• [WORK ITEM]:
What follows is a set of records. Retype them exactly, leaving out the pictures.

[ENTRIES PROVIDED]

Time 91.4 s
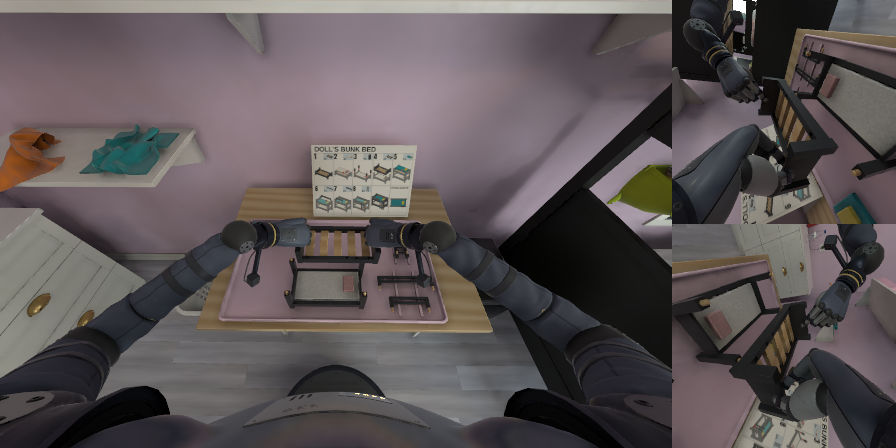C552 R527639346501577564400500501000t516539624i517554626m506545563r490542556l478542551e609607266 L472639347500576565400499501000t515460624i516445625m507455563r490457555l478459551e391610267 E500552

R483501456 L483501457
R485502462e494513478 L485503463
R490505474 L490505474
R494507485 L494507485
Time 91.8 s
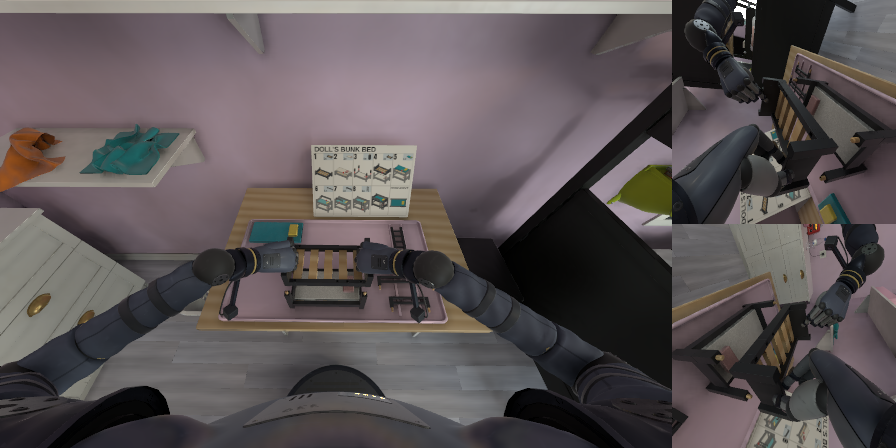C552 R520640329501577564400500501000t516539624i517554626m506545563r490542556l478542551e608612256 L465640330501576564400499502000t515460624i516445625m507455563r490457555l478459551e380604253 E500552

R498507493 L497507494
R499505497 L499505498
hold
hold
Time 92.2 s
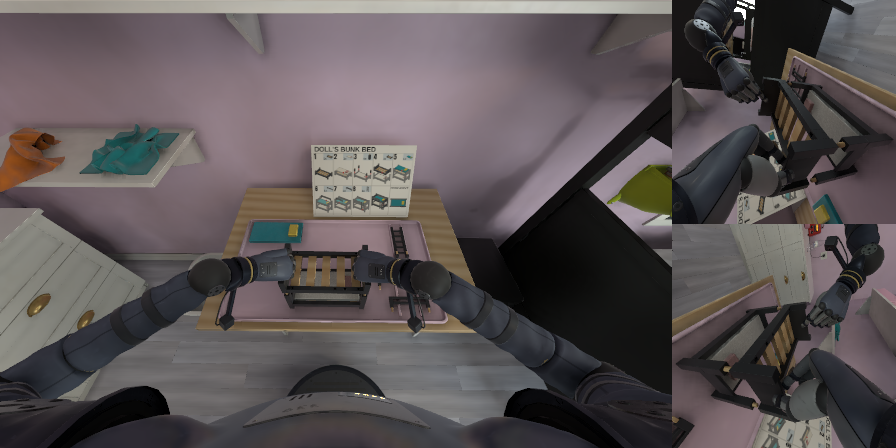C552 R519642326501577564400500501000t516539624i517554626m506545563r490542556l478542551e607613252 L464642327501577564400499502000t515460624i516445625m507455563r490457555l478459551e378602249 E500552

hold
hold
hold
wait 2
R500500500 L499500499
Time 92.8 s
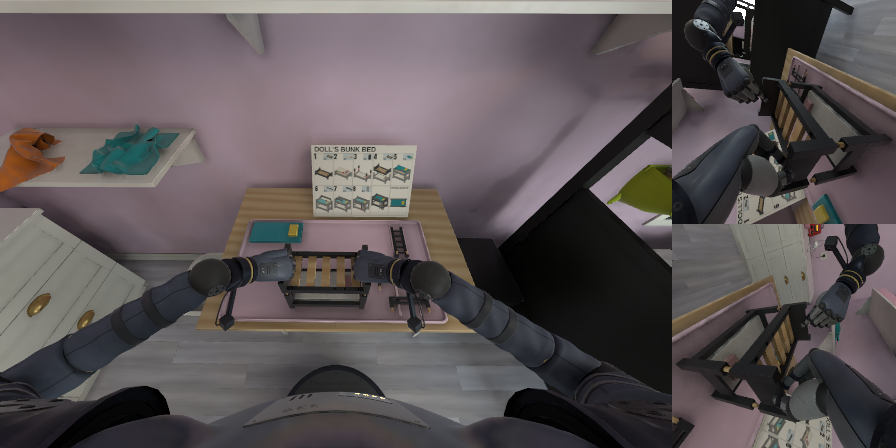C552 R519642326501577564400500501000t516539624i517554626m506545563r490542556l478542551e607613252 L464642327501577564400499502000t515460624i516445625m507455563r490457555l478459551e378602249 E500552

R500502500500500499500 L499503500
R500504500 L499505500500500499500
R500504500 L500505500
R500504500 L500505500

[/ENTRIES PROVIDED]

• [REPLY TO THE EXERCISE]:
Time 91.4 s
C552 R527639346501577564400500501000t516539624i517554626m506545563r490542556l478542551e609607266 L472639347500576565400499501000t515460624i516445625m507455563r490457555l478459551e391610267 E500552

R483501456 L483501457
R485502462e494513478 L485503463
R490505474 L490505474
R494507485 L494507485
Time 91.8 s
C552 R520640329501577564400500501000t516539624i517554626m506545563r490542556l478542551e608612256 L465640330501576564400499502000t515460624i516445625m507455563r490457555l478459551e380604253 E500552

R498507493 L497507494
R499505497 L499505498
hold
hold
Time 92.2 s
C552 R519642326501577564400500501000t516539624i517554626m506545563r490542556l478542551e607613252 L464642327501577564400499502000t515460624i516445625m507455563r490457555l478459551e378602249 E500552

hold
hold
hold
wait 2
R500500500 L499500499
Time 92.8 s
C552 R519642326501577564400500501000t516539624i517554626m506545563r490542556l478542551e607613252 L464642327501577564400499502000t515460624i516445625m507455563r490457555l478459551e378602249 E500552

R500502500500500499500 L499503500
R500504500 L499505500500500499500
R500504500 L500505500
R500504500 L500505500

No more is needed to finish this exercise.